What recovery, risks & lifestyle look like
The good news is that both URS and RIRS are minimally invasive, meaning no large cuts, faster recovery and less pain, compared to the older open surgeries. Most patients are up and walking the same evening, go home in 1-2 days and resume normal activities within a week or so.
However, some things to keep in mind:
You may have a temporary stent inside the urinary tract-for a few days to weeks-which may cause mild discomfort, frequent urination or some blood in the urine.
You may have some burning when you urinate for a little while.
As with any procedure, there is a small risk of infection, bleeding, ureteral injury (rare) or incomplete stone clearance especially if anatomy is complex.
Aftercare: Fluid intake to help flush out the fragments, adhering to advice from the surgeon regarding activity and dietary changes along with proper hydration in order to minimize the chance of forming stones in the future.
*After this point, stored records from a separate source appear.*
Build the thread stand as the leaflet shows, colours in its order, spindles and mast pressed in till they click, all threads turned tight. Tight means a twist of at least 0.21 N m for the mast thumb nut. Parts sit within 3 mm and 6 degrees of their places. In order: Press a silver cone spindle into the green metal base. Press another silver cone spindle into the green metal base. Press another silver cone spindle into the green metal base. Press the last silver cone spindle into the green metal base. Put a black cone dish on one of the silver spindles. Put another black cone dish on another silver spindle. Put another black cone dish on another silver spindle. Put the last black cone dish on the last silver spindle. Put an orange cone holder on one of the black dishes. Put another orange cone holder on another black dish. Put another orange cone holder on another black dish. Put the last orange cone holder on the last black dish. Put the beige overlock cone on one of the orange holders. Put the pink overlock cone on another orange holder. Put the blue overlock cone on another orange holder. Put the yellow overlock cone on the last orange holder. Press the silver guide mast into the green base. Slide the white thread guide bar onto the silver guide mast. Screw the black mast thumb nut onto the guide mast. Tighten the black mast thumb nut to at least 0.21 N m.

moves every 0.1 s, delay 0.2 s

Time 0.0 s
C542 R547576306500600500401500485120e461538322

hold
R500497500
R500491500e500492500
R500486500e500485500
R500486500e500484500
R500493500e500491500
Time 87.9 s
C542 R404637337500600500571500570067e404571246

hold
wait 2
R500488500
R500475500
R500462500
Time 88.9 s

Dr. Deepanshu’s Final Take: Finding Your Smoothest Path to a Stone-Free Life
To sum it up, both URS and RIRS are excellent contemporary options for the treatment of a kidney stone. These platforms guarantee minimal invasiveness, fast recovery and very good results at the hands of an experienced expert. The best one for you would depend upon the stone’s site and size, your anatomy,and your health.
URS is fantastic when a stone is situated in the ureter. RIRS steps in when stones are inside the kidney or when access is trickier. Knowing the difference, asking the right questions and having a skilled surgeon like Dr. Deepanshu are all you really need to rid yourself of that pesky kidney stone and get back to your normal life with peace of mind. Smooth recovery and stone-free days ahead!